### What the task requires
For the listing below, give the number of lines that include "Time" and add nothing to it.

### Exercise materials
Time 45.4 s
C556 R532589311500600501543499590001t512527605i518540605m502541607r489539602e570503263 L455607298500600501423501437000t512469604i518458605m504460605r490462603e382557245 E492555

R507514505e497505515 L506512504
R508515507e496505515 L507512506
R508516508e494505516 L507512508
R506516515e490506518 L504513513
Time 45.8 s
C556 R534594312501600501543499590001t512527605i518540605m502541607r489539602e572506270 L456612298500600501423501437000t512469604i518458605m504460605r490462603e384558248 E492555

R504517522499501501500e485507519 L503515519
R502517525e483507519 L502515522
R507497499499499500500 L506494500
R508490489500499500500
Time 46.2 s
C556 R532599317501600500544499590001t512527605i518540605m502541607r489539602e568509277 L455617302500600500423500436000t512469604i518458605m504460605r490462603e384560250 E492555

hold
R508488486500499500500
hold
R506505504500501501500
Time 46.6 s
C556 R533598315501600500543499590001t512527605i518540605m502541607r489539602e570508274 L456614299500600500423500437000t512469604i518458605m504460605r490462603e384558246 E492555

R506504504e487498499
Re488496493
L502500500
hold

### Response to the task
4